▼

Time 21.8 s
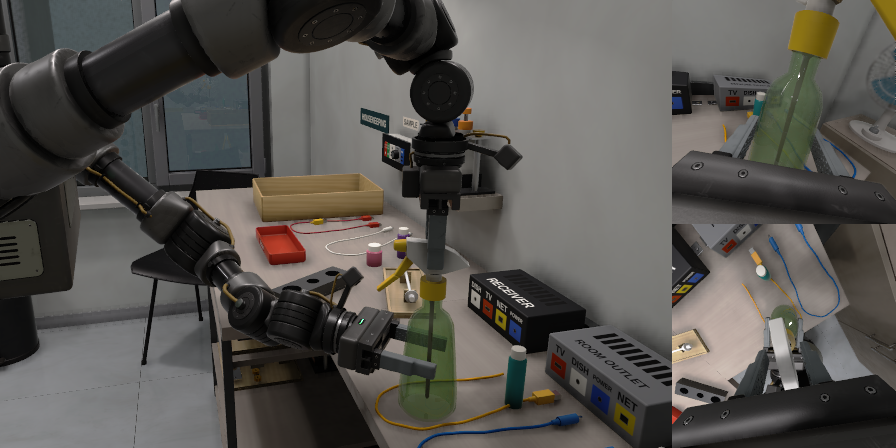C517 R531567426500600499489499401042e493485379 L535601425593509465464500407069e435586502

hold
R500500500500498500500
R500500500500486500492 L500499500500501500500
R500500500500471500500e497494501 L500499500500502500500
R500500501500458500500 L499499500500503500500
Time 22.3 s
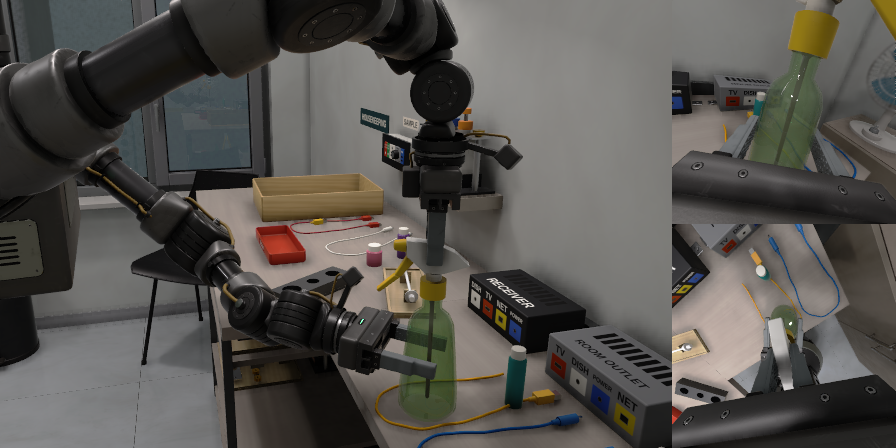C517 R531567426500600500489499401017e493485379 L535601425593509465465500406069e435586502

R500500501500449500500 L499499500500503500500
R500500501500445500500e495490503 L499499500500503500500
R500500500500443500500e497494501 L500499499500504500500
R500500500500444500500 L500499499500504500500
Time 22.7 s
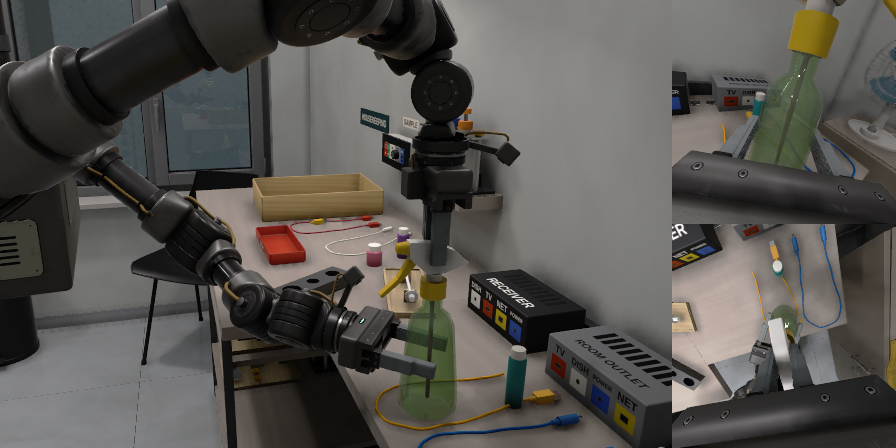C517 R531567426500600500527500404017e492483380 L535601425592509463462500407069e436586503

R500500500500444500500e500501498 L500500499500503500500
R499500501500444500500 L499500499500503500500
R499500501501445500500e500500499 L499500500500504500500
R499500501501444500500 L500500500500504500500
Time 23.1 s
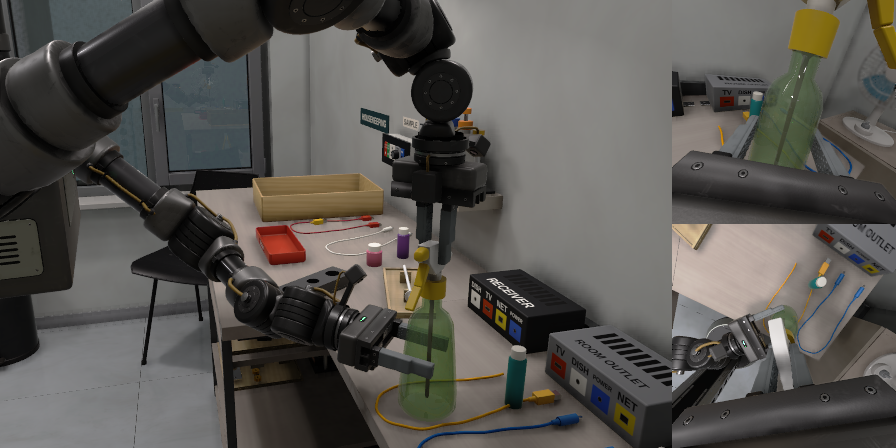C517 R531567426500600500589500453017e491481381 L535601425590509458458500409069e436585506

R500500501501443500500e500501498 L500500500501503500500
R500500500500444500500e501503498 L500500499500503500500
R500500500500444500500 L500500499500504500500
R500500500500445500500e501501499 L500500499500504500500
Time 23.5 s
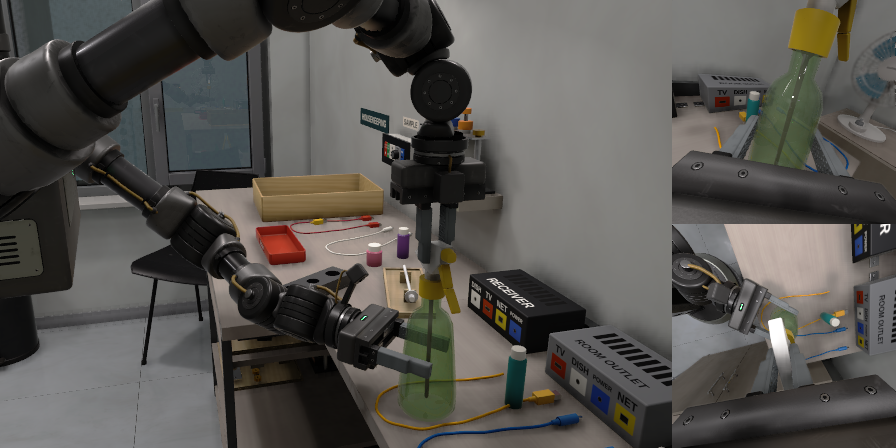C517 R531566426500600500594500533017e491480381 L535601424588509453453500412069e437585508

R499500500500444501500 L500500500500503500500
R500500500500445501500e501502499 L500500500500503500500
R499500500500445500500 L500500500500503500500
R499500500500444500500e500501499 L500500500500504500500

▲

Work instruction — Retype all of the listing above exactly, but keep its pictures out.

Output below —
Time 21.8 s
C517 R531567426500600499489499401042e493485379 L535601425593509465464500407069e435586502

hold
R500500500500498500500
R500500500500486500492 L500499500500501500500
R500500500500471500500e497494501 L500499500500502500500
R500500501500458500500 L499499500500503500500
Time 22.3 s
C517 R531567426500600500489499401017e493485379 L535601425593509465465500406069e435586502

R500500501500449500500 L499499500500503500500
R500500501500445500500e495490503 L499499500500503500500
R500500500500443500500e497494501 L500499499500504500500
R500500500500444500500 L500499499500504500500
Time 22.7 s
C517 R531567426500600500527500404017e492483380 L535601425592509463462500407069e436586503

R500500500500444500500e500501498 L500500499500503500500
R499500501500444500500 L499500499500503500500
R499500501501445500500e500500499 L499500500500504500500
R499500501501444500500 L500500500500504500500
Time 23.1 s
C517 R531567426500600500589500453017e491481381 L535601425590509458458500409069e436585506

R500500501501443500500e500501498 L500500500501503500500
R500500500500444500500e501503498 L500500499500503500500
R500500500500444500500 L500500499500504500500
R500500500500445500500e501501499 L500500499500504500500
Time 23.5 s
C517 R531566426500600500594500533017e491480381 L535601424588509453453500412069e437585508

R499500500500444501500 L500500500500503500500
R500500500500445501500e501502499 L500500500500503500500
R499500500500445500500 L500500500500503500500
R499500500500444500500e500501499 L500500500500504500500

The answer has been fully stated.